Joe and the rest of Intermountain's high time crewfurs did what they could to advertise Intermountain's services and capabilities. Oddly enough, it wasn't the shiny speedbirds in the stable that attracted the most attention. While the company had a couple of Gulfstreams, a Lear, and a couple of Citations to boast of, it was the haggard looking old war horse Hercules that attracted the most attention from prospective new customers, and those new customers were almost always some government agency or other. They liked the idea of a non - eye - catching load lifter owned, operated, and piloted by furs who didn't ask questions as long as the cash came in liberal amounts.

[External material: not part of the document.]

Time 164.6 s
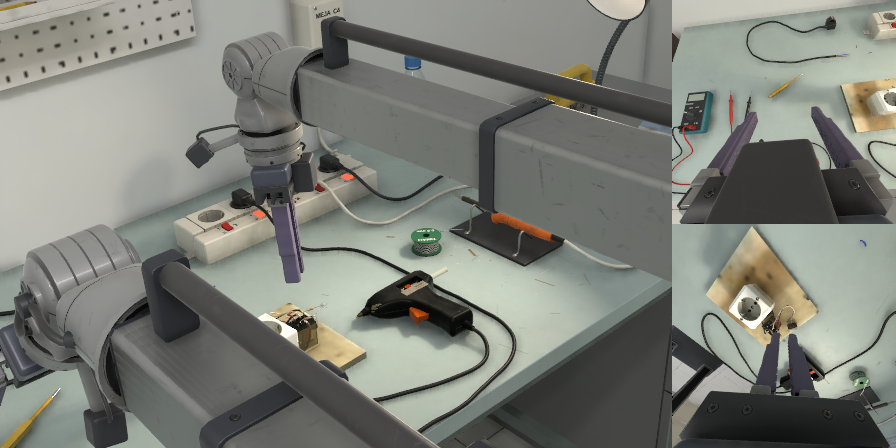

"Well," Joe said nervously into the sudden silence at the other end of his phone circuit, "the pilot was cool. He flew our wingtip right down to the threshold and then bugged out like it was all in a day's work. Never even saw his face."

"You'll know Alex when you see him. He's a big one, taller than you. They call him 'Ice'. Ice blue eyes. Rare on a tiger, you know? A white tiger at that. He's ex Air Force, another fighter jock. Retired just recently a bird colonel, I think. He's the marketing arm for Kentiger." Matt paused again. He was calming down some. He realized Joe could have had no way of knowing who was flying his wing and helping his crew out.

"Matt, we used the company call coming down here. He knew who we worked for. He chose to help us anyway." Joe could sort of understand Matt's concern over the competition, but Matt was former Air Force himself! He'd been flying transports since Joe was in grade school! He should still remember that what happens up there, above the earth, transcends the common, mundane activities of ground pounders. Business notwithstanding, this was simply a case of one pilot helping another. Nothing more, nothing less.

Matt sighed and stopped rubbing his neck. "I know Joe. I'm sorry. It just bugs me that Billy The Kid's number one marketing mug had a ringside seat to our little show this morning." Unseen by Joe, Matt grinned slightly as he willed himself to relax.

"What's up with you and this Billy The Kid?" Joe asked. "Who or what is Billy The Kid?"

Matt reflected on old times for a moment. He sighed briefly, quietly. "That'll wait for another time, Joe. You guys have some cargo to deliver. Get on it. We'll have a beer and I'll fill you in when you get back to Columbus. When are you arriving at Tinker?"

Joe glanced at his watch. "1615, roughly. Depends on how fast we can get out of Dodge, here. Knoxville is getting busy with those thunderstorms coming up out of the south. Lots of IFR traffic inbound."

"Give it your best shot, Joe. Keep those youngsters hopping. We can't afford to f... ah, screw up this contract. Too many follow-ons at risk. Call me at 1300 hours with your status, OK?"

"OK boss," Joe said. "Call at 1300, here we go."

Joe terminated his call and hurried towards the flight deck. The big props were already turning, and he still had his navigation gear to set up.